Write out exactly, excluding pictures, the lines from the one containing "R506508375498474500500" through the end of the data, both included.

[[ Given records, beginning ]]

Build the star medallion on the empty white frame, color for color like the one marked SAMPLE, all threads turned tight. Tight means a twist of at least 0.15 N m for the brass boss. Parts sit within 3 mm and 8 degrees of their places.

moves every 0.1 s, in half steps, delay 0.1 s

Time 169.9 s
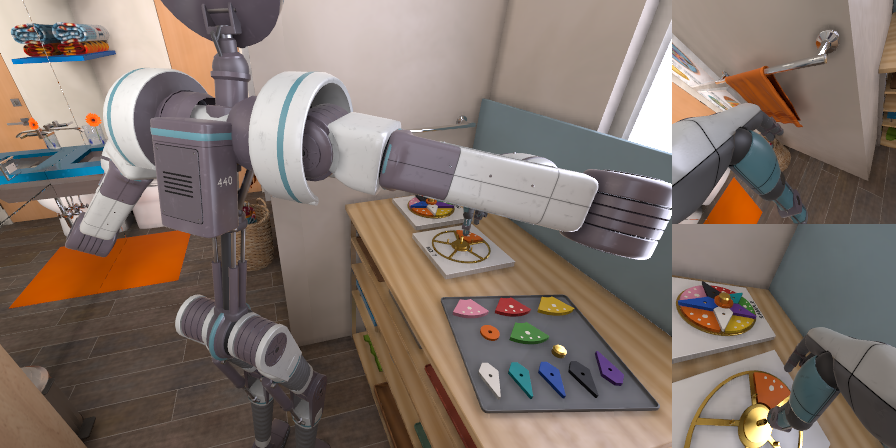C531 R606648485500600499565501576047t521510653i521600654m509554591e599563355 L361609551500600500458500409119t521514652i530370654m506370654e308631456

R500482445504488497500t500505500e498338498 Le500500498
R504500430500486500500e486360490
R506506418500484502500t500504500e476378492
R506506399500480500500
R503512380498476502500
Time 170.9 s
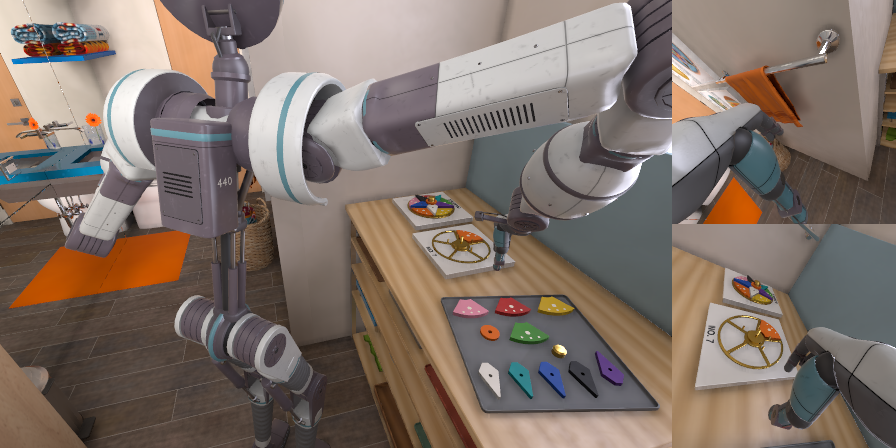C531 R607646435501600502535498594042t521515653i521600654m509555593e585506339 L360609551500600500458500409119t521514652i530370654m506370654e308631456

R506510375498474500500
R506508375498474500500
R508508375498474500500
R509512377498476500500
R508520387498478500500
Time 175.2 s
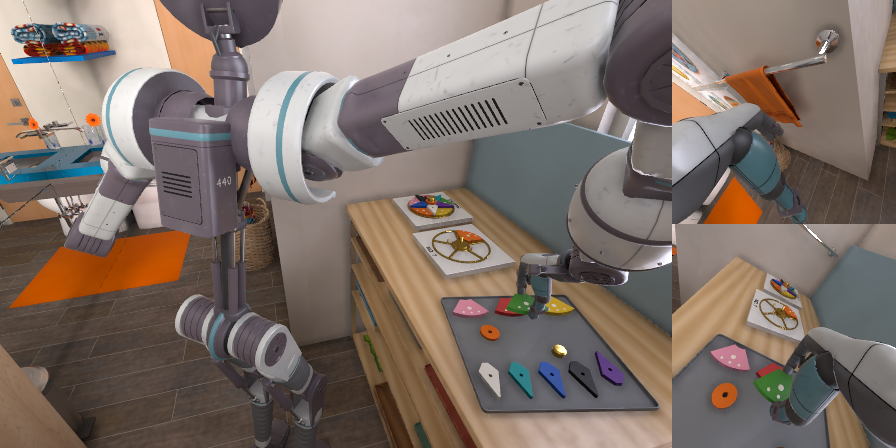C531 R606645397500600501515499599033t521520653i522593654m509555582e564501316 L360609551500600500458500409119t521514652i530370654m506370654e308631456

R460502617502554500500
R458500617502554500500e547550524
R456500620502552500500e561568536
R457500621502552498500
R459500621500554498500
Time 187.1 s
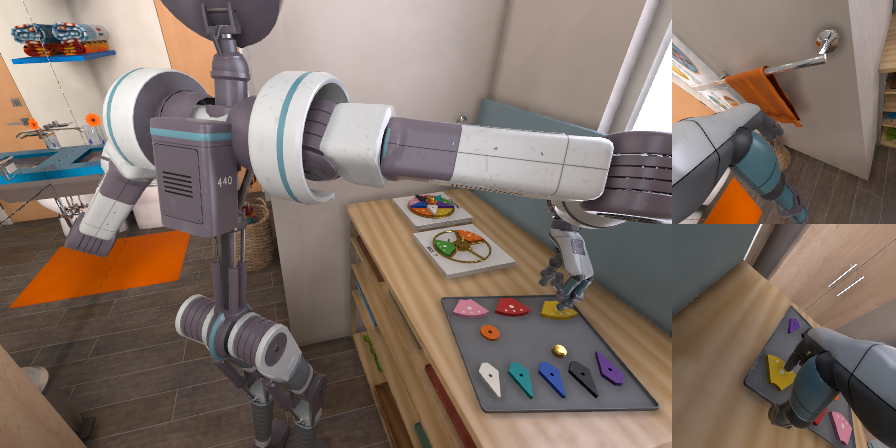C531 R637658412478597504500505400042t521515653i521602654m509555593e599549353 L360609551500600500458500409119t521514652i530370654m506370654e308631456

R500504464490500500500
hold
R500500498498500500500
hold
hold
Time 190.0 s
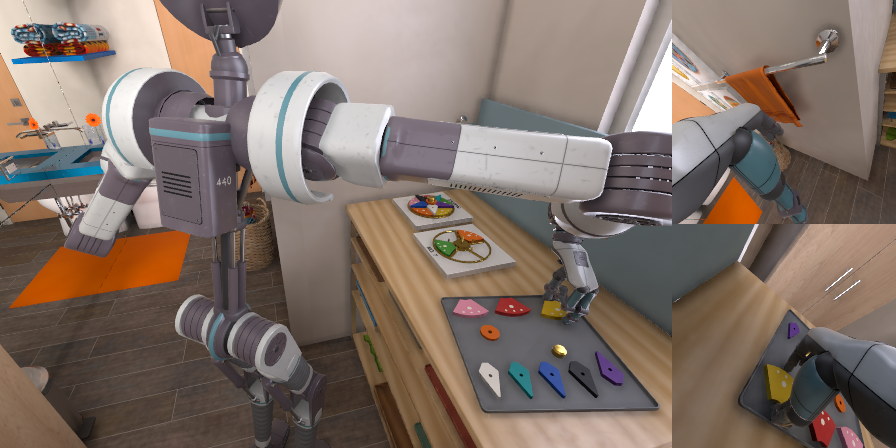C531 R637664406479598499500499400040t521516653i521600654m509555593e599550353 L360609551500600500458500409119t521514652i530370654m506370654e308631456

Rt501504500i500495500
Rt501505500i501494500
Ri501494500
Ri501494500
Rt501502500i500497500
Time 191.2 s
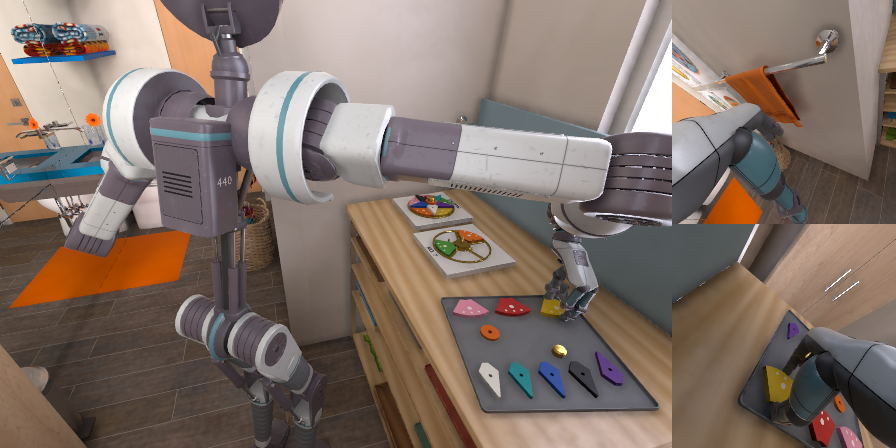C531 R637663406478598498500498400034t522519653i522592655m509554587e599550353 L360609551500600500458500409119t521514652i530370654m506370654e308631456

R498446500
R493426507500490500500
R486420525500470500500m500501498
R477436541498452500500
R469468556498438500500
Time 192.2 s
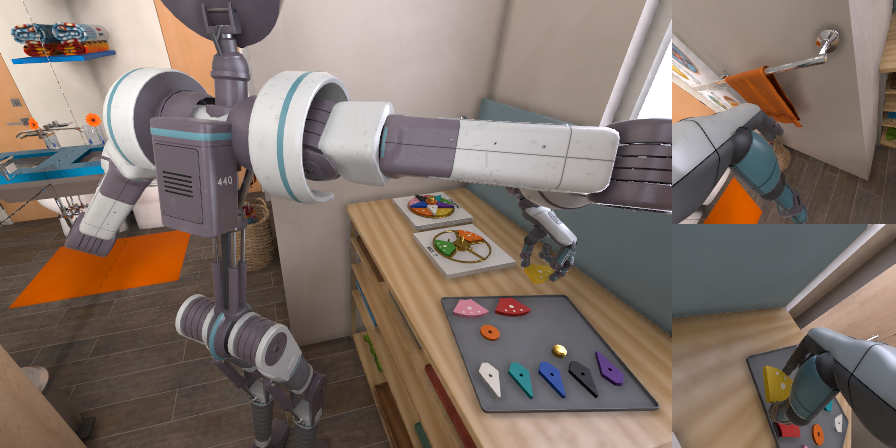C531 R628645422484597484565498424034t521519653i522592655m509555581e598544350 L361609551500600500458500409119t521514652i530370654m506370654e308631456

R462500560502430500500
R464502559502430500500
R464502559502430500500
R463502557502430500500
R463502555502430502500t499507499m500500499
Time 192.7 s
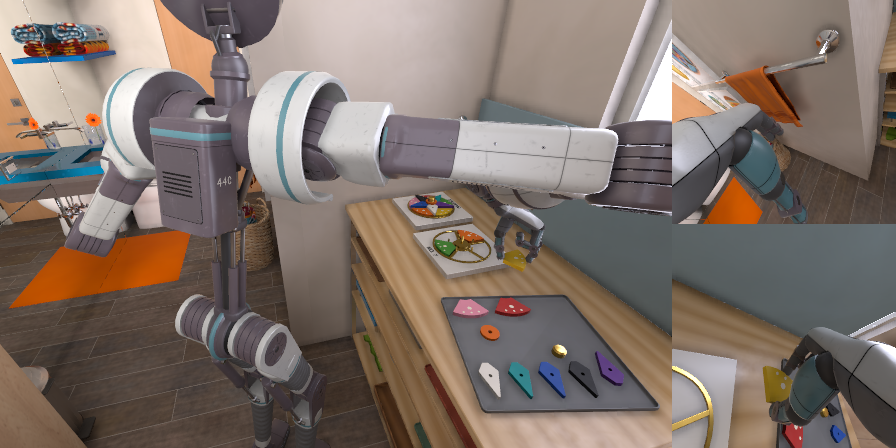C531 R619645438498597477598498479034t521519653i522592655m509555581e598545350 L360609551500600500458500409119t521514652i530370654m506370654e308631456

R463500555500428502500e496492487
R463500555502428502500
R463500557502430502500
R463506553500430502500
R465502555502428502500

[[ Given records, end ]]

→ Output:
R506508375498474500500
R508508375498474500500
R509512377498476500500
R508520387498478500500
Time 175.2 s
C531 R606645397500600501515499599033t521520653i522593654m509555582e564501316 L360609551500600500458500409119t521514652i530370654m506370654e308631456

R460502617502554500500
R458500617502554500500e547550524
R456500620502552500500e561568536
R457500621502552498500
R459500621500554498500
Time 187.1 s
C531 R637658412478597504500505400042t521515653i521602654m509555593e599549353 L360609551500600500458500409119t521514652i530370654m506370654e308631456

R500504464490500500500
hold
R500500498498500500500
hold
hold
Time 190.0 s
C531 R637664406479598499500499400040t521516653i521600654m509555593e599550353 L360609551500600500458500409119t521514652i530370654m506370654e308631456

Rt501504500i500495500
Rt501505500i501494500
Ri501494500
Ri501494500
Rt501502500i500497500
Time 191.2 s
C531 R637663406478598498500498400034t522519653i522592655m509554587e599550353 L360609551500600500458500409119t521514652i530370654m506370654e308631456

R498446500
R493426507500490500500
R486420525500470500500m500501498
R477436541498452500500
R469468556498438500500
Time 192.2 s
C531 R628645422484597484565498424034t521519653i522592655m509555581e598544350 L361609551500600500458500409119t521514652i530370654m506370654e308631456

R462500560502430500500
R464502559502430500500
R464502559502430500500
R463502557502430500500
R463502555502430502500t499507499m500500499
Time 192.7 s
C531 R619645438498597477598498479034t521519653i522592655m509555581e598545350 L360609551500600500458500409119t521514652i530370654m506370654e308631456

R463500555500428502500e496492487
R463500555502428502500
R463500557502430502500
R463506553500430502500
R465502555502428502500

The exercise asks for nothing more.